The man was "petrified," so Weeks called 911, and as many as four deputies arrived.

"He was shaking. I've never seen anyone in fear shake that violently," he recalled. "I mean, he could not even hold his arms. Even his voice was quivering, it was so bad."

A man from the compound came looking for the 21-year-old, who appeared to have an intellectual disability, Weeks said, and the two got into a scuffle. McCollum, who described himself as a "mentor" for the young man, then showed up with a woman who said she was the young man's mother, he said.

"The police said we should probably release him to the mother, and I really, really had an issue with that because of how scared the young man was," Weeks said. "He said he has been kidnapped (and) he was locked in a room."

The 21-year-old opted to go to a local hospital and later went back to Pennsylvania to live with his sister, Weeks said, expressing disappointment that nothing more was done by authorities after the incident.

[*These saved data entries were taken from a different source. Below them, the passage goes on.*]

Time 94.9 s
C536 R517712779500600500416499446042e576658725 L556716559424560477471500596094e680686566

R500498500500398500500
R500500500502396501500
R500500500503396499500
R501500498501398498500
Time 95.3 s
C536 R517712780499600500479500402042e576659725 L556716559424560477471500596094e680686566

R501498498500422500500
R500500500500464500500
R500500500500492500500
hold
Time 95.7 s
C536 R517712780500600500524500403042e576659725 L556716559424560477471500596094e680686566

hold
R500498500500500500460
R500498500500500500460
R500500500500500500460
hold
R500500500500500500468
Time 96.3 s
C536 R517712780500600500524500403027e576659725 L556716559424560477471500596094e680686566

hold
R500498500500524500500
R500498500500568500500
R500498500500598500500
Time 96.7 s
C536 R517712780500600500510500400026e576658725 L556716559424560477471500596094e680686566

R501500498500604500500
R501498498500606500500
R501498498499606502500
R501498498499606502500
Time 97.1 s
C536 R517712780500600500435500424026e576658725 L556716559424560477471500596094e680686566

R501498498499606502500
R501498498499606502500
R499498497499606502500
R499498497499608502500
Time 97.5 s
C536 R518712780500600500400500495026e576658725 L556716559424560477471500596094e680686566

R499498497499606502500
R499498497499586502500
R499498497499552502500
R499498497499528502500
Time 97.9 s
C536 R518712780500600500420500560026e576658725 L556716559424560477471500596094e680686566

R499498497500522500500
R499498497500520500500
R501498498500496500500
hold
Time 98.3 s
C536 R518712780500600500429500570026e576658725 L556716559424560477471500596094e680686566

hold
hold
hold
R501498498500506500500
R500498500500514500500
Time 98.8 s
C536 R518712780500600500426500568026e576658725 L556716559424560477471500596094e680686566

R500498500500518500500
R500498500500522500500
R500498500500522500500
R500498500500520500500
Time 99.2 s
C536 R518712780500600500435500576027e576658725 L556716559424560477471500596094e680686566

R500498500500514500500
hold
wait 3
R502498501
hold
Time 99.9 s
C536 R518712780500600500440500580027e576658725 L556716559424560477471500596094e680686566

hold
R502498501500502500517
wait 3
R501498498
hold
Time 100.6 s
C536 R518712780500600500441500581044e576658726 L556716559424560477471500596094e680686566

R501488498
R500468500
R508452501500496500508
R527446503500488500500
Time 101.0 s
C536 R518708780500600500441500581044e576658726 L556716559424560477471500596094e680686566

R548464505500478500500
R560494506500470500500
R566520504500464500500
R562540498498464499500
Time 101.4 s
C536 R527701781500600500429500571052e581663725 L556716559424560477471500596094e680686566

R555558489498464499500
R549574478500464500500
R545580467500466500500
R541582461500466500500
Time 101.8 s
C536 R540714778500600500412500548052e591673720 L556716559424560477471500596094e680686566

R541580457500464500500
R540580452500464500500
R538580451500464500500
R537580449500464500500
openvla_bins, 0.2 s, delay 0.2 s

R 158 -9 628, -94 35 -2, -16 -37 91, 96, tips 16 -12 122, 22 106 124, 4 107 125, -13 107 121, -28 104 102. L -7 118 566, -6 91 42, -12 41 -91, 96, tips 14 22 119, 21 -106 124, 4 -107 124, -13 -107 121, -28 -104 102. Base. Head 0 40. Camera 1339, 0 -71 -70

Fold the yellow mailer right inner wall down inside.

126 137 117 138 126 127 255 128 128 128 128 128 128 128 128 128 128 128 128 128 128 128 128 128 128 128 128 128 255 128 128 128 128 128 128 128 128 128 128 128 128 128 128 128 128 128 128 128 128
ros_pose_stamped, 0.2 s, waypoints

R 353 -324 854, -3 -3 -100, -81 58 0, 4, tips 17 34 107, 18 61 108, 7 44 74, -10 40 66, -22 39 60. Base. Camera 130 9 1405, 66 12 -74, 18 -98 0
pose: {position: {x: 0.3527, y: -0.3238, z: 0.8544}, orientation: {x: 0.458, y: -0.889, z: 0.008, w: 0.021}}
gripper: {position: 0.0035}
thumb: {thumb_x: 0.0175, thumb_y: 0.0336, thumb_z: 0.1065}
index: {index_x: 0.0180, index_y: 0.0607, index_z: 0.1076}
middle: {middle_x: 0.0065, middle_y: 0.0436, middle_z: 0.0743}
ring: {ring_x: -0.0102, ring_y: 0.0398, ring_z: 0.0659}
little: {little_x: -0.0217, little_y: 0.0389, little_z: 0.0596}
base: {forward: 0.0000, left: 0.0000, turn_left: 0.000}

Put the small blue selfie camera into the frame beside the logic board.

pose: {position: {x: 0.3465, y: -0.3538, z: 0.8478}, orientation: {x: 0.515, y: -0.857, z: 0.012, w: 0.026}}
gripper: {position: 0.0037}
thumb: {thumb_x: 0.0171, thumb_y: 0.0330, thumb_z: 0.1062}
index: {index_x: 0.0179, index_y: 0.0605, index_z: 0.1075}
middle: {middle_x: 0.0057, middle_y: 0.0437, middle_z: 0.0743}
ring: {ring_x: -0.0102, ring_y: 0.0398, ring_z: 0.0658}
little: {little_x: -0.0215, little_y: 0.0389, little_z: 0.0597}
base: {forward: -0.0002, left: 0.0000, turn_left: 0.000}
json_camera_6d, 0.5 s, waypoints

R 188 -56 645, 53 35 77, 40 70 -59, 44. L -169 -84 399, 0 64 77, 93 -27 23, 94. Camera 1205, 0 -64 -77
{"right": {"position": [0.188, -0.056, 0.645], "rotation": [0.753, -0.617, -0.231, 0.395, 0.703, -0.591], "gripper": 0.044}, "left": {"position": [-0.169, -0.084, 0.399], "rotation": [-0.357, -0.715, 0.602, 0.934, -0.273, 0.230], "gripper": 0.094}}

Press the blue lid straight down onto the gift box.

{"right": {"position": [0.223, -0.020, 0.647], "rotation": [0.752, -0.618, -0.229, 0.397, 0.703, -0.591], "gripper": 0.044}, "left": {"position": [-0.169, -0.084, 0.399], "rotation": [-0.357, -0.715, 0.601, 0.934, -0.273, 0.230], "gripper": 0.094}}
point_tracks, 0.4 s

"I think what's frustrating for me, when it comes to sheriff's deputies, they have a hard job to do," he said. "I respect what they do very much, (but) I think they're restricted in so many ways in how they follow through with certain issues."

Lt. Sean Swain, a spokesman for the Cumberland County Sheriff's Office, said he combed through incident reports from 2008 and calls from Weeks between 2007 and 2011 and found no record of this call from the assisted living home.

Cumberland County Sheriff Ennis Wright said the activities at McCollum Ranch have been under investigation for almost a year. Witnesses were uncooperative, so it took time to build a case against the group's leaders, and the sheriff didn't want to raid the compound, fearing a repeat of the 1993 siege of the Branch Davidian compound in Waco, Texas, that ended in a gun battle in which 76 people died.

"You have to take your time in these things," Wright said. "Everybody wants you to go in, kick the door in, kick the gate in and snatch them out. No, we couldn't have done that. Like I said, there were kids there, folks out there that were sick. You have to just take your time when you do this stuff."

The Cumberland County Department of Social Services has some of the children from the compound in protective custody.

McCollum is being held at Central Prison under a $1.1 million bond. He was moved there from the Cumberland County jail after complaining of his health.

All of the others remain in the Cumberland County jail under the following bonds: Hall, $325,000; McDonald, $250,000; Luna, $527,000; Williams, $325,000; Rogers, $325,000; Shirley McNatt, $350,000; and Shirnitka McNatt, $70,000.

Anyone with information on the whereabouts of the two members not yet in custody is asked to call the Cumberland County Sheriff’s Office at 910-323-1500 or Crime Stoppers at 910-483-8477.